Vaughn grunted as he lifted the medicine ball over his head and then lowered it. She tried not to notice how his biceps flexed on the down stroke, but it was nearly impossible in his T-shirt that was at least a size smaller for him now than it had been when they’d started therapy several weeks ago.

It was pretty typical of paraplegics and amputees that they bulked up in their upper bodies. Especially for young, healthy men, loss of mobility in the lower extremities meant a focus on the upper body. And while Vaughn was able to do most everything he had before the accident, he still hadn’t regained his normal level of physical activity. He was an outdoor guy by nature, always riding, camping, swimming. He’d done none of those things since the accident, so he’d apparently been pumping iron. And it looked damn good on him. Too good. Because they weren’t that pair anymore, and he’d broken her heart one time too many.

He continued his reps as if they weren’t in the middle of a conversation about what an asshole he was being. When he finished the fifteen reps, he set the ball on the floor, only losing his balance for a split second. He stood upright again, wiping the back of one arm across his forehead, where a light sheen of sweat had appeared.

“It wasn’t a snide remark, just stating the fact that your five-year-old clothes would probably cover more than those shorts do.” He turned to face the weight bench, bending over and touching it with just the tips of his fingers. That only put his spectacularly hard ass directly in T.J.’s line of sight. She growled in frustration and marched around the bench so that she was facing him. He started a set of kicks with his good leg while balancing on his injured one.

“Harder on the thrust,” she instructed as he bent his knee forward, then kicked it back behind him.

He muttered something that sounded like, “That’s what she said.”

But T.J. was already so mad, she hardly noticed.

“For your information, my clothing is entirely appropriate for my job and the weather. I spend my days showing people how to use their bodies better. They need to be able to see my form, and I need to be able to move easily.”

“Why are we even discussing this?” he snapped angrily as he stood. “I don’t care what you do with your days or your clients. I have to be here, so I am. Let’s get on with it.”

It had only happened one other time since they’d started their sessions, but that time he’d been on the way out anyway, so he hadn’t seen, though Ty stayed behind and comforted her. She struggled for a moment, telling herself that she couldn’t let this happen, wouldn’t let him see what he could still do to her. But his words cut too deep, and her heart was too raw.
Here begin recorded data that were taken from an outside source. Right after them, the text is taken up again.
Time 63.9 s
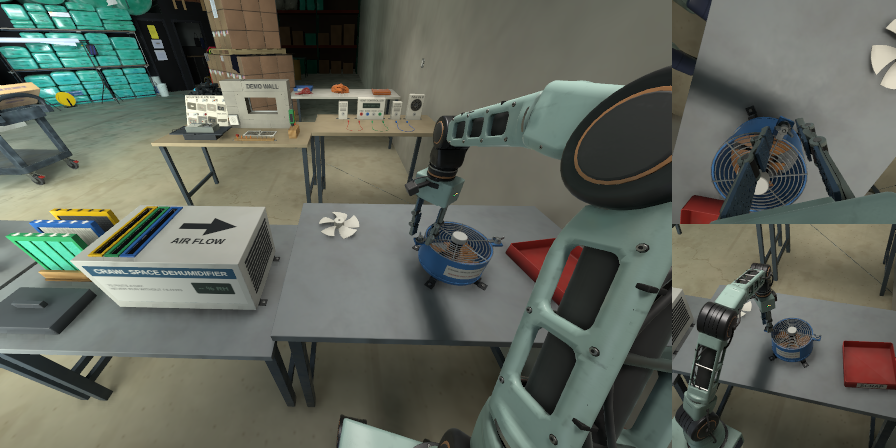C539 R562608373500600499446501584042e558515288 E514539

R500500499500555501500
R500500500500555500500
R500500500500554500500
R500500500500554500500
The tears formed without her consent, against her will, and in spite of her best efforts. She swallowed, and looked up at the ceiling quickly before turning away and hoping he hadn’t noticed.
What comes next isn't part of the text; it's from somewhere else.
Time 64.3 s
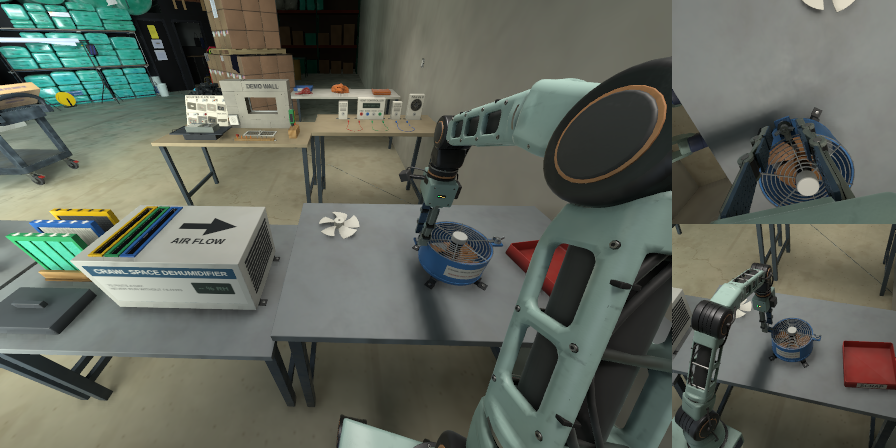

But apparently, Vaughn wasn’t as uninterested in her as he’d just claimed to be, because she heard him swear softly.

“T.J., I’m sorry, I didn’t mean that. I…I’m sorry. Please.”

She crossed her arms, looking out the window at the Jenkinses’ house across the parking circle. She’d spent a significant portion of her life in that house. It was nearly as familiar as her own home. And she’d spent a significant portion of her life with this man. She’d been everything to him that she could be, but she wasn’t sure how much longer she could continue. She wasn’t sure that she’d survive another go-round with him. This had to end.

She spun on him, plastering on what had to be the world’s phoniest smile.

“Don’t be,” she said, all cheer and fake enthusiasm. “You’re right. You were forced to be here, and you know what? You don’t need to be. You walk and move as if you’d never had the accident. Your prosthetic works like a dream. I think we’re done.”

He blinked at her as if he was trying to process what she’d just said, but T.J. was already walking toward the desk in the corner of the room, grabbing her backpack and going to the door.

“Where are you going?” he asked, taking a step in her direction.

She looked at him over her shoulder, never breaking stride. “I’m off to live my life, Vaughn. You should go live yours.” Then she swung open the door so hard, it hit the wall behind it. But she didn’t even stop to see if it had taken a chunk out of the plasterboard.

T. J. Brisco was done. And she was so very gone.